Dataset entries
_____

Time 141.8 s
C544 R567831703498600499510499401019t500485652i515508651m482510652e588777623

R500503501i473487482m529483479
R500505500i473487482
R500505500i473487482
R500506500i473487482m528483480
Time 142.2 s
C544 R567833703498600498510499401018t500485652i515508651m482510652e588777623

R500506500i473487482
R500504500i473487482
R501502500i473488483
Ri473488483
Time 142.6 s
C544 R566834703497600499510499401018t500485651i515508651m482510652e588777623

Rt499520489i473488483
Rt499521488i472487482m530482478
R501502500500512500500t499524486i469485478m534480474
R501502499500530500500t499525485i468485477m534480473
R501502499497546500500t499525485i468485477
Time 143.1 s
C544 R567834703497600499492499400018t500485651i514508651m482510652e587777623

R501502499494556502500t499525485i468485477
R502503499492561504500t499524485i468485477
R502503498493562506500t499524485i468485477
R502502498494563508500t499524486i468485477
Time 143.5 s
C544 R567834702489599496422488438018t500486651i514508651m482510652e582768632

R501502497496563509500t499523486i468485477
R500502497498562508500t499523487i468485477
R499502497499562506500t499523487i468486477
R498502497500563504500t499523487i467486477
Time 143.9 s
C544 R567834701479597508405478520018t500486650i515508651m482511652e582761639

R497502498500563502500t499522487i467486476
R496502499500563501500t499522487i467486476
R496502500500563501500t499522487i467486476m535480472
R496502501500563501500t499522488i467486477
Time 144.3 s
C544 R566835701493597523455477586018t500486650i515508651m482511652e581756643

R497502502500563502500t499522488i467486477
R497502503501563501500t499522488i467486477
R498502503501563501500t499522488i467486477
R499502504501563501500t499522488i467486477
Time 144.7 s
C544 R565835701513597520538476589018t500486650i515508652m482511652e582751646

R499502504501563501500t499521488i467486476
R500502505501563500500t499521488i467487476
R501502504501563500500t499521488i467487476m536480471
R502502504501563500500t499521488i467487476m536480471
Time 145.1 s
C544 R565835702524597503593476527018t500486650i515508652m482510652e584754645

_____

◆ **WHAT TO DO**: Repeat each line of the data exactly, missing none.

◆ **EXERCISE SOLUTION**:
Time 141.8 s
C544 R567831703498600499510499401019t500485652i515508651m482510652e588777623

R500503501i473487482m529483479
R500505500i473487482
R500505500i473487482
R500506500i473487482m528483480
Time 142.2 s
C544 R567833703498600498510499401018t500485652i515508651m482510652e588777623

R500506500i473487482
R500504500i473487482
R501502500i473488483
Ri473488483
Time 142.6 s
C544 R566834703497600499510499401018t500485651i515508651m482510652e588777623

Rt499520489i473488483
Rt499521488i472487482m530482478
R501502500500512500500t499524486i469485478m534480474
R501502499500530500500t499525485i468485477m534480473
R501502499497546500500t499525485i468485477
Time 143.1 s
C544 R567834703497600499492499400018t500485651i514508651m482510652e587777623

R501502499494556502500t499525485i468485477
R502503499492561504500t499524485i468485477
R502503498493562506500t499524485i468485477
R502502498494563508500t499524486i468485477
Time 143.5 s
C544 R567834702489599496422488438018t500486651i514508651m482510652e582768632

R501502497496563509500t499523486i468485477
R500502497498562508500t499523487i468485477
R499502497499562506500t499523487i468486477
R498502497500563504500t499523487i467486477
Time 143.9 s
C544 R567834701479597508405478520018t500486650i515508651m482511652e582761639

R497502498500563502500t499522487i467486476
R496502499500563501500t499522487i467486476
R496502500500563501500t499522487i467486476m535480472
R496502501500563501500t499522488i467486477
Time 144.3 s
C544 R566835701493597523455477586018t500486650i515508651m482511652e581756643

R497502502500563502500t499522488i467486477
R497502503501563501500t499522488i467486477
R498502503501563501500t499522488i467486477
R499502504501563501500t499522488i467486477
Time 144.7 s
C544 R565835701513597520538476589018t500486650i515508652m482511652e582751646

R499502504501563501500t499521488i467486476
R500502505501563500500t499521488i467487476
R501502504501563500500t499521488i467487476m536480471
R502502504501563500500t499521488i467487476m536480471
Time 145.1 s
C544 R565835702524597503593476527018t500486650i515508652m482510652e584754645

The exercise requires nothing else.